- Developer: Ivan Mackintosh
- Publisher: Red Rat Software
- Composer: Richard Munns
- Platform: Atari 8-bit
- Release: 1986
- Genre: Action-adventure

= Crumble's Crisis =

1986 video game

Crumble's Crisis is an action-adventure video game written by Ivan Mackintosh and published by Red Rat Software in 1986 for Atari 8-bit computers. This is the first game in a trilogy of Captain Crumble's adventures, followed by Space Lobsters and Time Runner.

==Plot==
Dozens of alien Fuzzie's have escaped from the inter-galactic zoo. Captain Crumble has to search all the five levels of the multiverse to find and snare the Fuzzies in the containment cages.

==Gameplay==

Captain Crumble put his first Fuzzy in a cage.

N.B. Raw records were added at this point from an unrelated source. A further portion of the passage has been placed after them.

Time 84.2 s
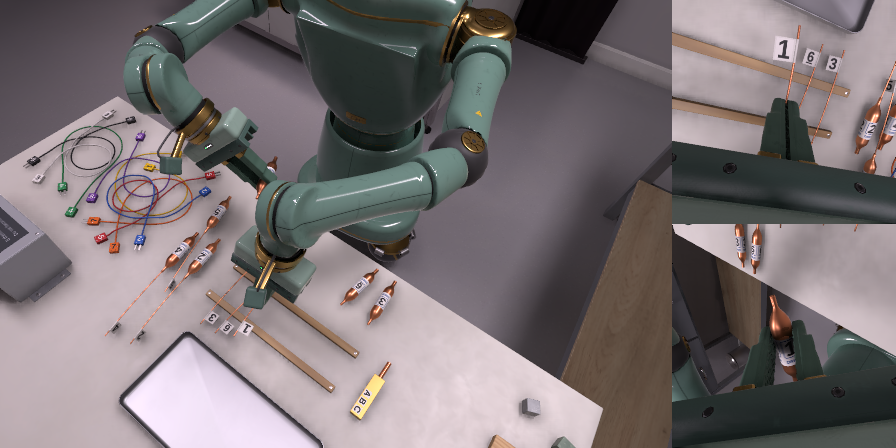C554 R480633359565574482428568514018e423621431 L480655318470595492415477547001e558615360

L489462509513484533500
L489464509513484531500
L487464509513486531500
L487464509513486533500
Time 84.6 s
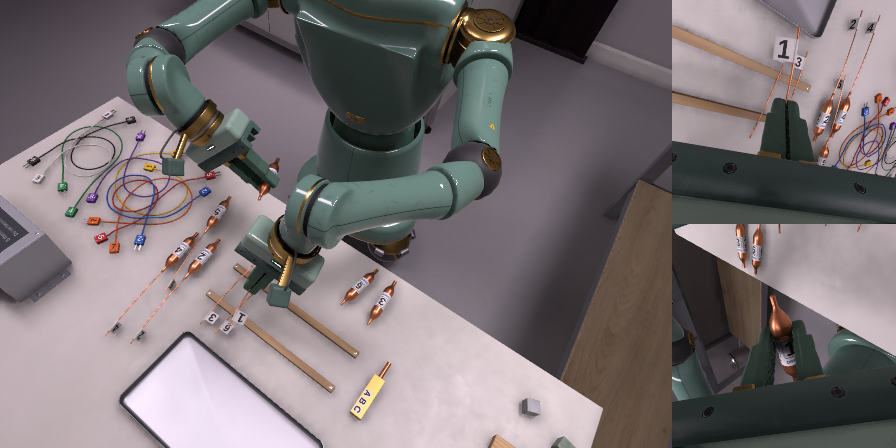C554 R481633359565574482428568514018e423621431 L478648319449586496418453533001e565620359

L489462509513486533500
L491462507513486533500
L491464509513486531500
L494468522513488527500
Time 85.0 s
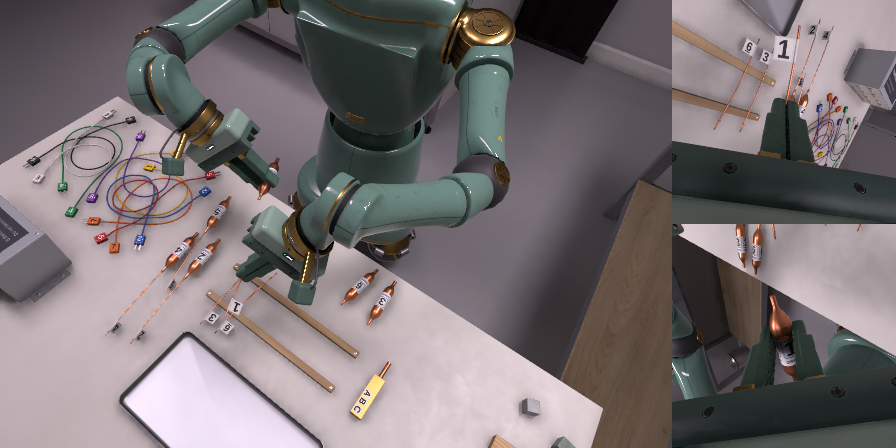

Crumble's Crisis is a flip-screen action-adventure game in which the player controlling Captain Crumble equipped with a jet backpack flies through maze-like levels, dodges hostile fauna and searches for escaped zoo creatures. There are 5 unique zones to search, each containing 6 hiding Fuzzies. The player has only one life and if they touch any wall or enemy, it will deplete the suit's energy, but it can be recovered by collecting energy packs. As in Space Lobsters - the action takes place in a shrunken window - about 1/2 of the game screen, while the rest of it is filled with decorations and cages showing the number of captured Fuzzies.

==Reception==
Crumble's Crisis received very positive reviews. In the review for Page 6 magazine, Jim Short found the game's graphics, sound, animation and gameplay "truly astounding". He also praised "a stunning comic title screen and accompanying music." Similarly, Niels Reynolds, who reviewed the game for Atari User magazine, rated it at 8 points overall, including a 9 out of 10 points for playability.